Highlights of the redefined framework for REITs include the following: from a 67 percent minimum public ownership of such trusts, the SEC has agreed to cut it back to 33 percent; initial transfers of properties to REITs are exempt from value added tax (VAT) in accordance with Republic Act No. 10963 or The Tax Reform for Acceleration and Inclusion Act; generally, the company will not pay taxes as long as it discharges majority of taxable income as dividends, and the leverage and the portion of income derived from development are limited. Only the retained earnings are taxed, provided that the REIT meets the ownership, management, asset, income, and distribution requirements.

REITs are classified into three types – equity, mortgage, and hybrid. These variations indicate the type of business the company is centered on, as well as how its shares are bought and sold.

An equity REIT is the most common type. These companies purchase, own and manage income-generating properties and their earnings mostly come from rent collected from leasing spaces and not from the resale of real estate portfolios.

Mortgage REITs, as the name implies, lend cash to real estate owners and operators either directly through mortgages or loans, or indirectly by acquiring mortgage-backed securities (MBS). Income of mortgage REITs generally comes from the amount incurred between the earned interest and the cost of funding the loans.

Hybrid REITs offer portfolios comprised of a mix of equity and mortgage features. Such portfolios may be tipped towards more physical rental property or more mortgage depending on the investment focus of the REIT.

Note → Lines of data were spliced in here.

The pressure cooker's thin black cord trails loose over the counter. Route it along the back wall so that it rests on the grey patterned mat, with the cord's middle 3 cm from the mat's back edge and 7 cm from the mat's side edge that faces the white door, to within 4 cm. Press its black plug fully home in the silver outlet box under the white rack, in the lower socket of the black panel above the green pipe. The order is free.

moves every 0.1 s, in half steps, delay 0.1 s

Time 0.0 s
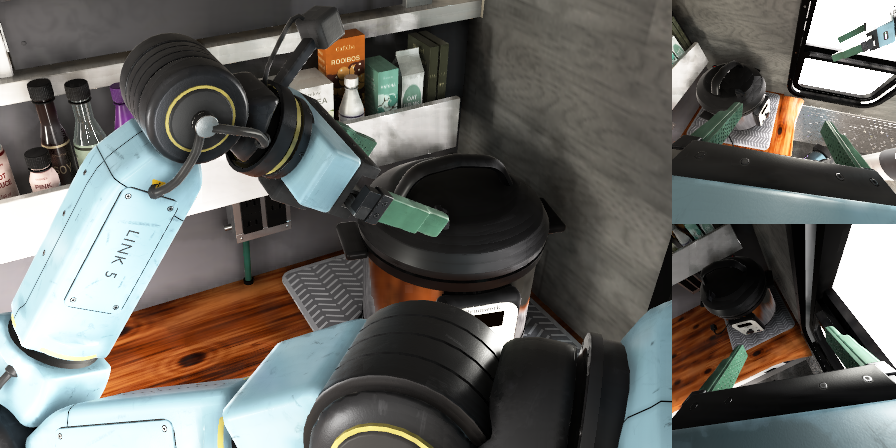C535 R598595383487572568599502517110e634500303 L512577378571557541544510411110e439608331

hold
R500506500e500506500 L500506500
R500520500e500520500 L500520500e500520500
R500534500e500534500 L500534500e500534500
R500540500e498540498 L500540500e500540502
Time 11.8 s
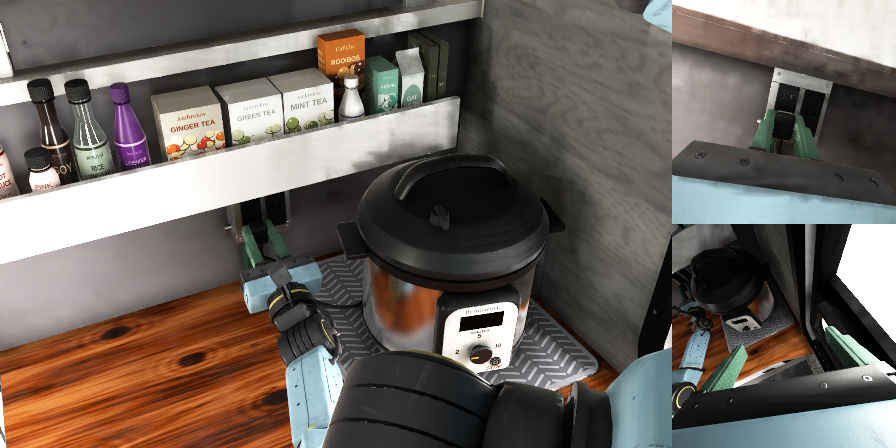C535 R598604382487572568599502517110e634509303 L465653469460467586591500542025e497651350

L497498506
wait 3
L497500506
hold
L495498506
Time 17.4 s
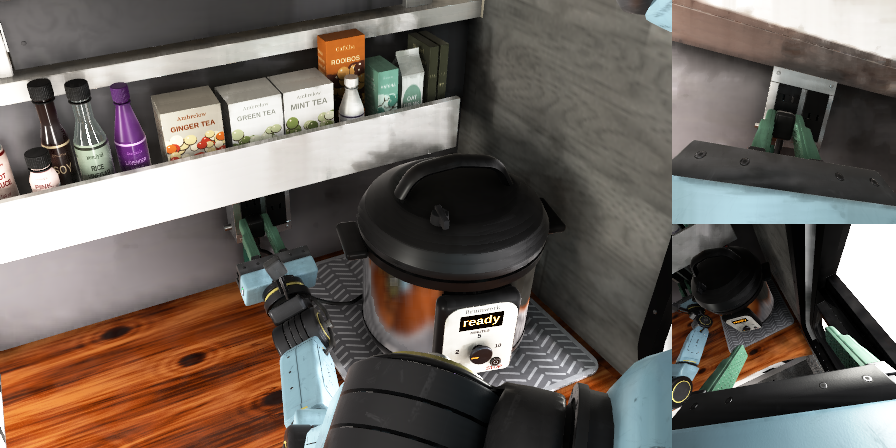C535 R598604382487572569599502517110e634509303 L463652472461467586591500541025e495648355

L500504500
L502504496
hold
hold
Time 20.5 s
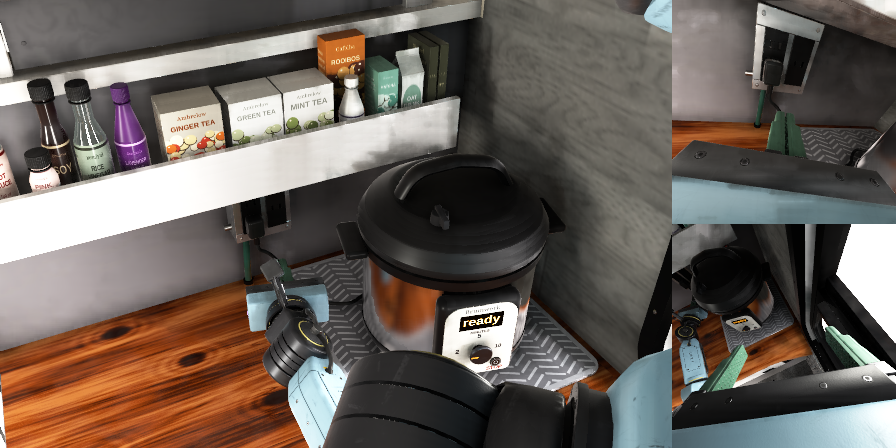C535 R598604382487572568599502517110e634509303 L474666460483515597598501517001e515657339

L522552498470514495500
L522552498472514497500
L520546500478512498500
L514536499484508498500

Two investment structures are also put up under the REIT Act – one is investing in Unlisted Funds, which are usually private equities available only to individuals who meet a particular net worth, and the other is investing in Listed Real Estate, which can be traded on the public market and generally has no liquidity problems.

Investing in REITs is much like investing in the stock market, but solely with real estate properties and assets involved. You may do so by simply buying shares of stocks in the REIT with the aid of a broker or a financial advisor. You are also given option to deposit, say, your monthly savings directly to a REIT instead of putting it in a bank, which incurs much lesser interest. An important factor to consider in choosing a REIT to invest in is the company’s management team and track record, because the key element that influences the investment’s success is proper selection, a sound strategy in picking the right properties.

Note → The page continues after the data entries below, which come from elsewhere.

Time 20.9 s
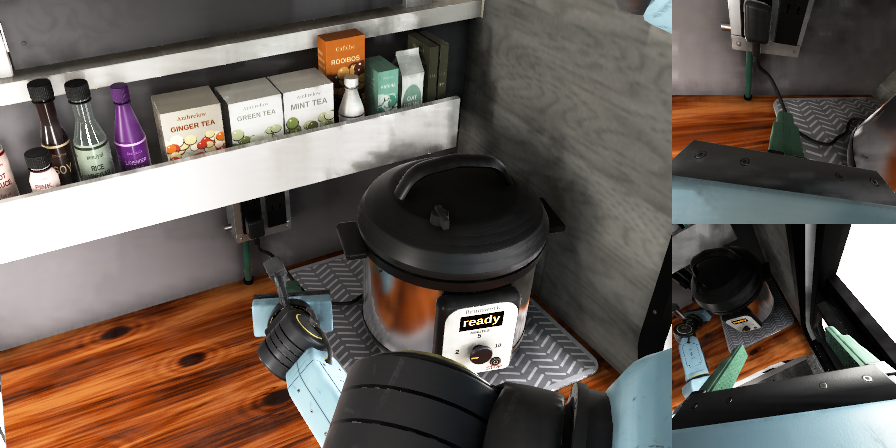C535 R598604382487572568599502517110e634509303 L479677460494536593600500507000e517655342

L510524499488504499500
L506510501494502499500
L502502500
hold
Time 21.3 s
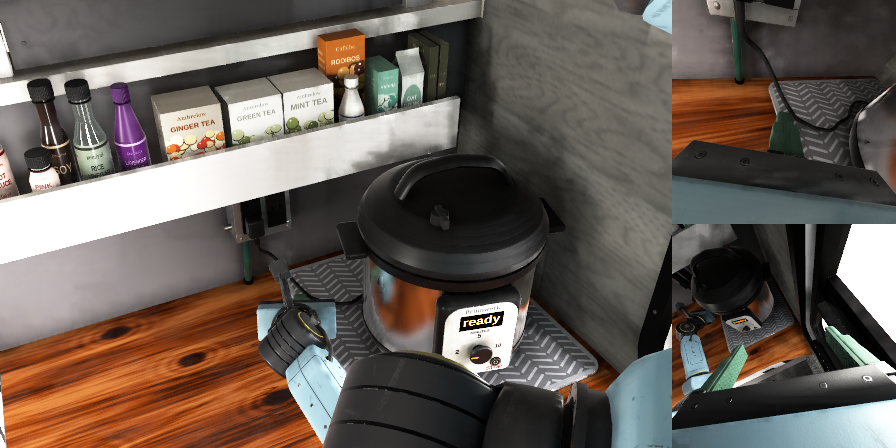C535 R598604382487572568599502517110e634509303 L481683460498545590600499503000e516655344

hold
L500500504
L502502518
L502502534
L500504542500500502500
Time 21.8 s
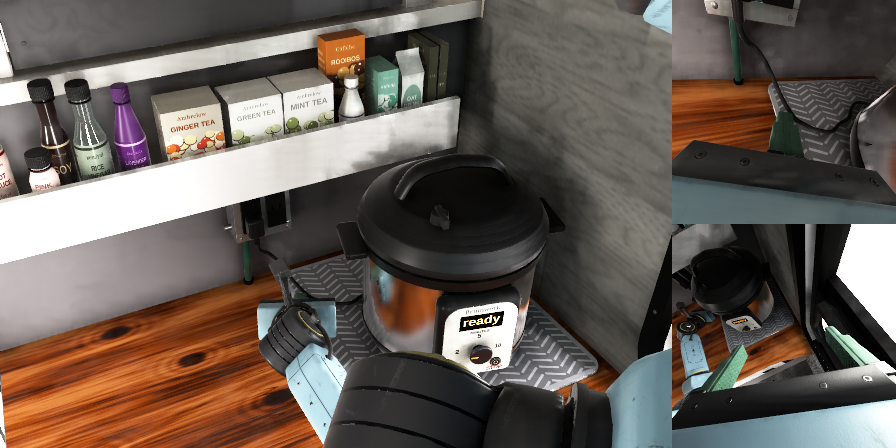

The main purpose of establishing a good REIT industry in the Philippines is to create more attainable real estate investment ventures for average Filipinos and for some OFWs who can’t immerse themselves fully into the process of property investing – from choosing a property, looking for tenants, or finally selling it. A REIT addresses this pain point by creating a suitable investment portfolio. Aside from this, the advantages of investing in REITs include:

Flexibility – REITs make buying and selling of shares much easier and offer portfolios with a relatively cheaper investment amount, which makes real estate investing within the reach of people from various walks of life.

Security – Investing in REITs ensures a stable cash flow since liquidity is more absolute and the assets are diversified. The laws regulating REITs in the Philippines are also meant to develop investments that will prosper in the long term.

Low risk – Because investors in REITs generate returns from dividends and capital appreciation, they are less susceptible to risks of loss. REITs are heavily invested in income generating properties. Investing in REITs will appeal more to people looking for a more stable vehicle for passive income.


Richard Thaddeus Carvajal s a Registered Financial Planner of RFP Philippines and CEO of Philgems Realty Corp.